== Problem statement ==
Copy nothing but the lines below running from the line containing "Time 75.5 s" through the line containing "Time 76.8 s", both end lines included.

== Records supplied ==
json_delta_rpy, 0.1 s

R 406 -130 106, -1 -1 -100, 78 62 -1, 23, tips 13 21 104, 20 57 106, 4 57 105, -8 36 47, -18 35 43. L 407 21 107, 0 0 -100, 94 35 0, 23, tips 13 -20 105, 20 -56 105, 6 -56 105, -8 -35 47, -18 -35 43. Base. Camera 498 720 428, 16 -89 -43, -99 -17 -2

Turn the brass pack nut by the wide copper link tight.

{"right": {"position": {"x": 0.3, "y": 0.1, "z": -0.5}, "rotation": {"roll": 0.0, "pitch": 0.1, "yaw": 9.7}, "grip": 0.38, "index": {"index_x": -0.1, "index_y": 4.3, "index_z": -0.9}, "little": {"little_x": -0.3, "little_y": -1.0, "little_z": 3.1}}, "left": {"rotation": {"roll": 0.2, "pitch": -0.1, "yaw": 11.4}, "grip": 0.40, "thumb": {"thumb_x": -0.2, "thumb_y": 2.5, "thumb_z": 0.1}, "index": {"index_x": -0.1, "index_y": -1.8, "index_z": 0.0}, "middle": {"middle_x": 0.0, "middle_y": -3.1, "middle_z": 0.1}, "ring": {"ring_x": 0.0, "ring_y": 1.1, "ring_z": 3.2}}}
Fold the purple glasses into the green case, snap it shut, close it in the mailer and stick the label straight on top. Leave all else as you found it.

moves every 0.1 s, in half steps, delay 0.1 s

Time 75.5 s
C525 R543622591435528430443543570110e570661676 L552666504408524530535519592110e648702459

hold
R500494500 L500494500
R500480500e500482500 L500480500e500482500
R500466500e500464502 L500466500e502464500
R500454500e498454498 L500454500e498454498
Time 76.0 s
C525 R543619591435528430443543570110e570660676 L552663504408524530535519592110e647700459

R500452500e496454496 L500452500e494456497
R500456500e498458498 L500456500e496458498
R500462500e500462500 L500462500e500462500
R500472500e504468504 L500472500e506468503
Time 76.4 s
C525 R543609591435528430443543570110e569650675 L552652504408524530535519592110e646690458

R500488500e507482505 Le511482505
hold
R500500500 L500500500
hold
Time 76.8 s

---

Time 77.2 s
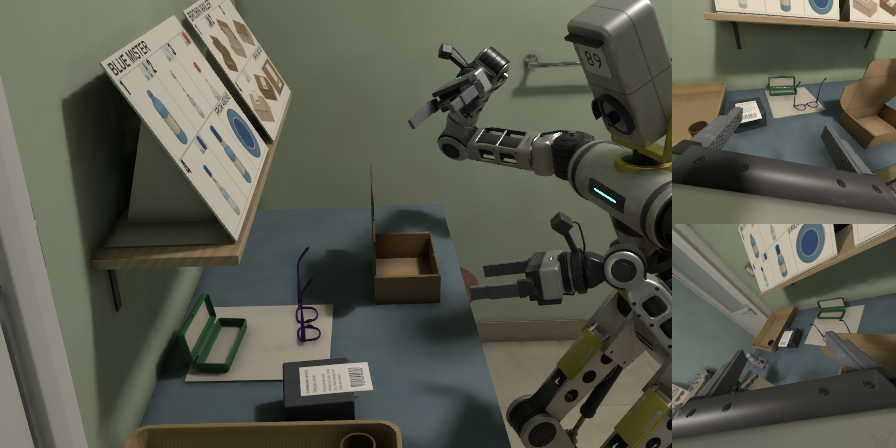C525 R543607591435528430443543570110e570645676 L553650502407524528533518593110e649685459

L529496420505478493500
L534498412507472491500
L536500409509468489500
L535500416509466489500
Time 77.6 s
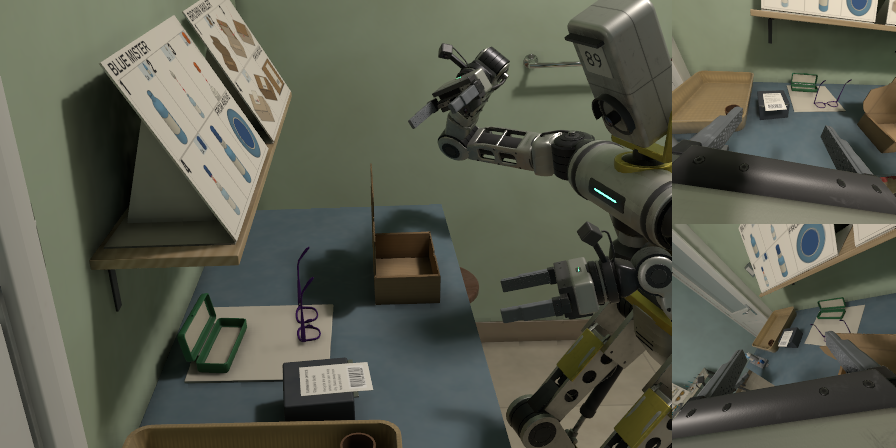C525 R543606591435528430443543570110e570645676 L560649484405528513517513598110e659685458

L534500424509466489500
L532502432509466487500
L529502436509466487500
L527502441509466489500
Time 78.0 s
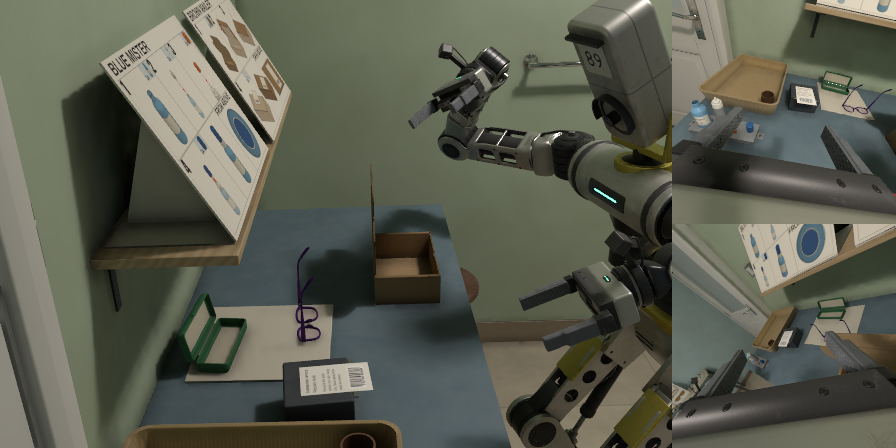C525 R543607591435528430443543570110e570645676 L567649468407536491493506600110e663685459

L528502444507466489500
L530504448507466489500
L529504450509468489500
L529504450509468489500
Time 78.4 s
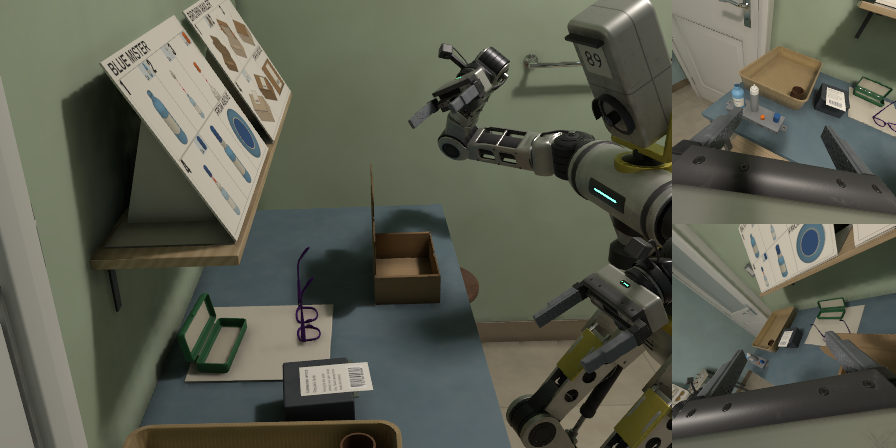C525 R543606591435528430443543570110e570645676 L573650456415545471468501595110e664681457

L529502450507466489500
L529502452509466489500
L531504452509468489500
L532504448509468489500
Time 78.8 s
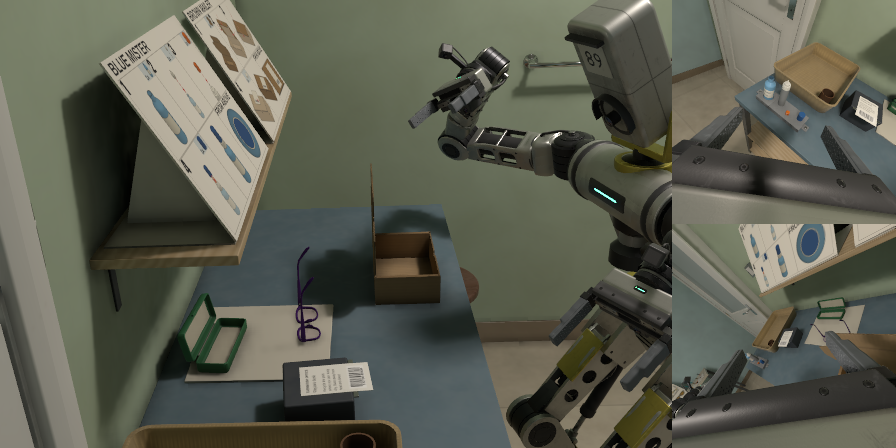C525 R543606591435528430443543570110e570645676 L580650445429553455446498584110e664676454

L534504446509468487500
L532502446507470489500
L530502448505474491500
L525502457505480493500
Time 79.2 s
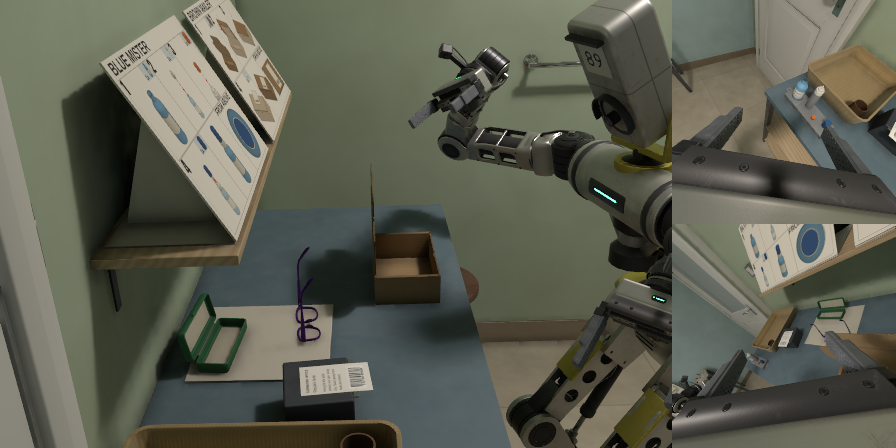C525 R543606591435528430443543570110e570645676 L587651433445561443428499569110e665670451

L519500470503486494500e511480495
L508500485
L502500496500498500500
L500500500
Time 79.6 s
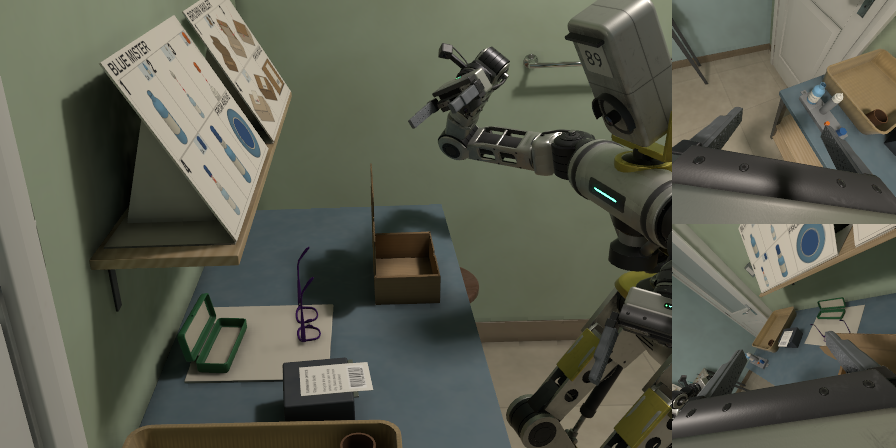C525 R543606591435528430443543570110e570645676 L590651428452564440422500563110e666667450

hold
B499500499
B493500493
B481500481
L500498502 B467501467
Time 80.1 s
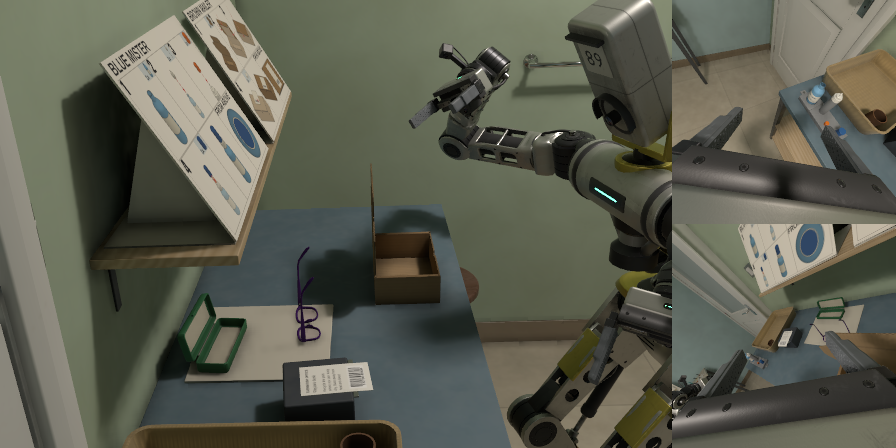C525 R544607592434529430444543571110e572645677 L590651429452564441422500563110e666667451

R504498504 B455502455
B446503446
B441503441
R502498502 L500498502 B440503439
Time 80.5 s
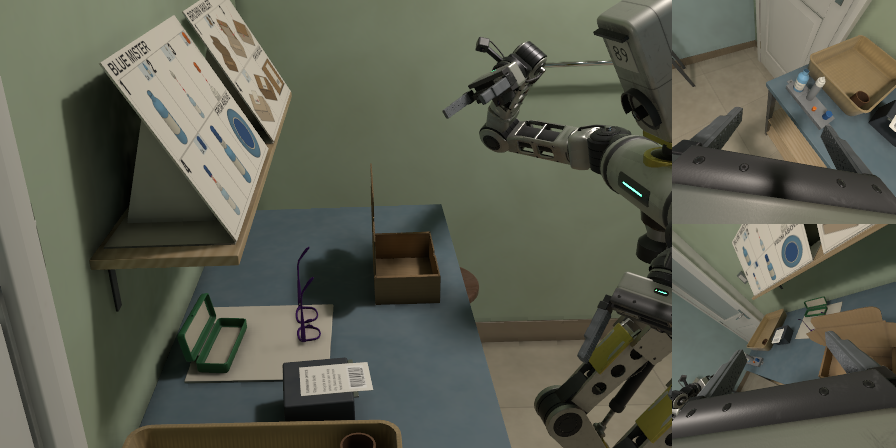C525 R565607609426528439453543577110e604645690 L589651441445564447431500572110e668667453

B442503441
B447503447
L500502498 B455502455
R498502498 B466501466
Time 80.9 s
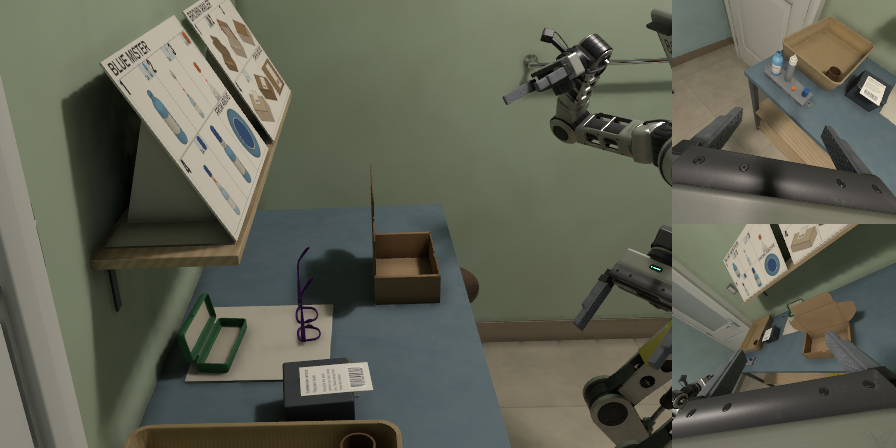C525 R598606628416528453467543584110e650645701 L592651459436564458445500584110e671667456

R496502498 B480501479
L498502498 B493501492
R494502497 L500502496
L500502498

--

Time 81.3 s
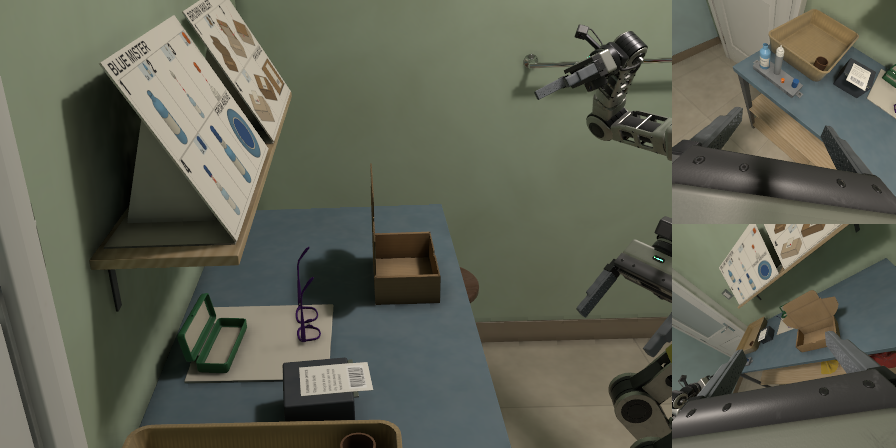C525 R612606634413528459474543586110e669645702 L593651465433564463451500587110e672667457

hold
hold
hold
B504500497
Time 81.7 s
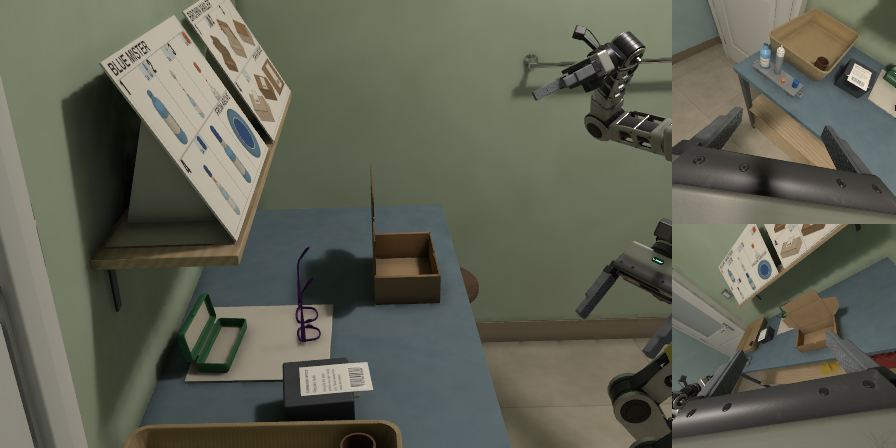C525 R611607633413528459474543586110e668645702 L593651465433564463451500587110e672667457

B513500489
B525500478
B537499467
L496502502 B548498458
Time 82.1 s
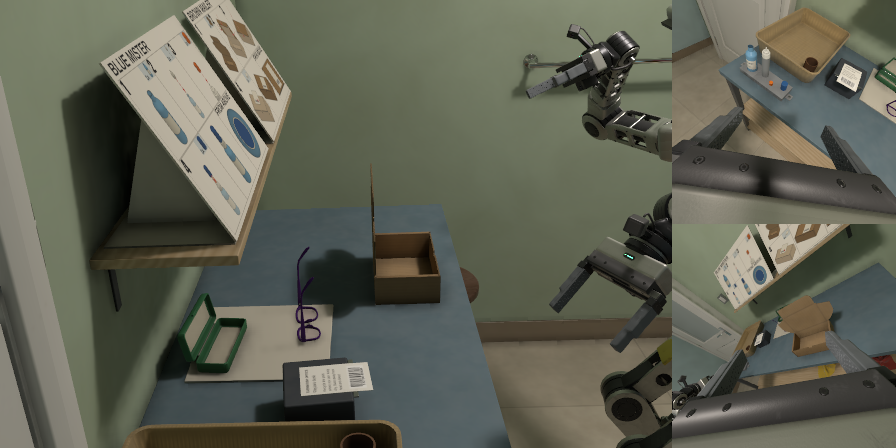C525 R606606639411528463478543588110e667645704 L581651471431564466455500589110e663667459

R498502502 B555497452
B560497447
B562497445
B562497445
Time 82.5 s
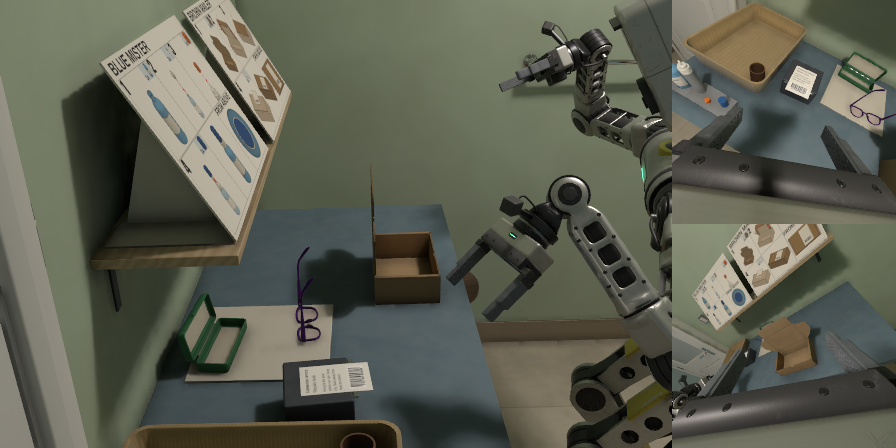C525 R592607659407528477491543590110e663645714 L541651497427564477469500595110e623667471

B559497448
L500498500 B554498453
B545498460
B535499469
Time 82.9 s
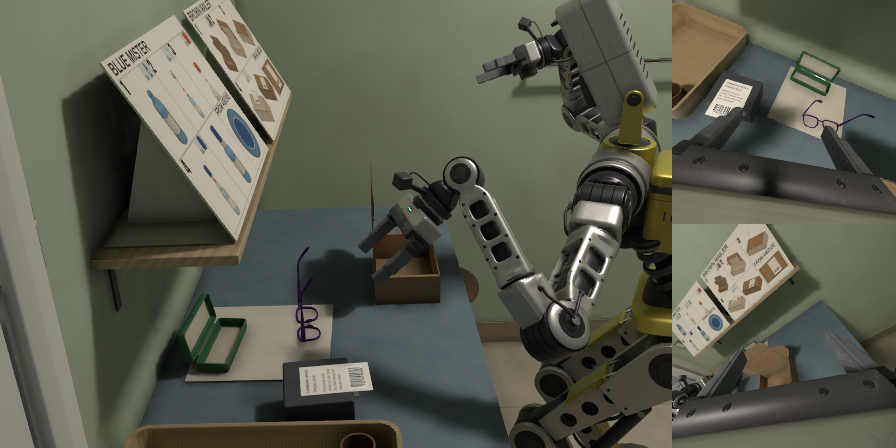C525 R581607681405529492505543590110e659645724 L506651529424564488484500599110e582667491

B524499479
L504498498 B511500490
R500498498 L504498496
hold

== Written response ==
Time 75.5 s
C525 R543622591435528430443543570110e570661676 L552666504408524530535519592110e648702459

hold
R500494500 L500494500
R500480500e500482500 L500480500e500482500
R500466500e500464502 L500466500e502464500
R500454500e498454498 L500454500e498454498
Time 76.0 s
C525 R543619591435528430443543570110e570660676 L552663504408524530535519592110e647700459

R500452500e496454496 L500452500e494456497
R500456500e498458498 L500456500e496458498
R500462500e500462500 L500462500e500462500
R500472500e504468504 L500472500e506468503
Time 76.4 s
C525 R543609591435528430443543570110e569650675 L552652504408524530535519592110e646690458

R500488500e507482505 Le511482505
hold
R500500500 L500500500
hold
Time 76.8 s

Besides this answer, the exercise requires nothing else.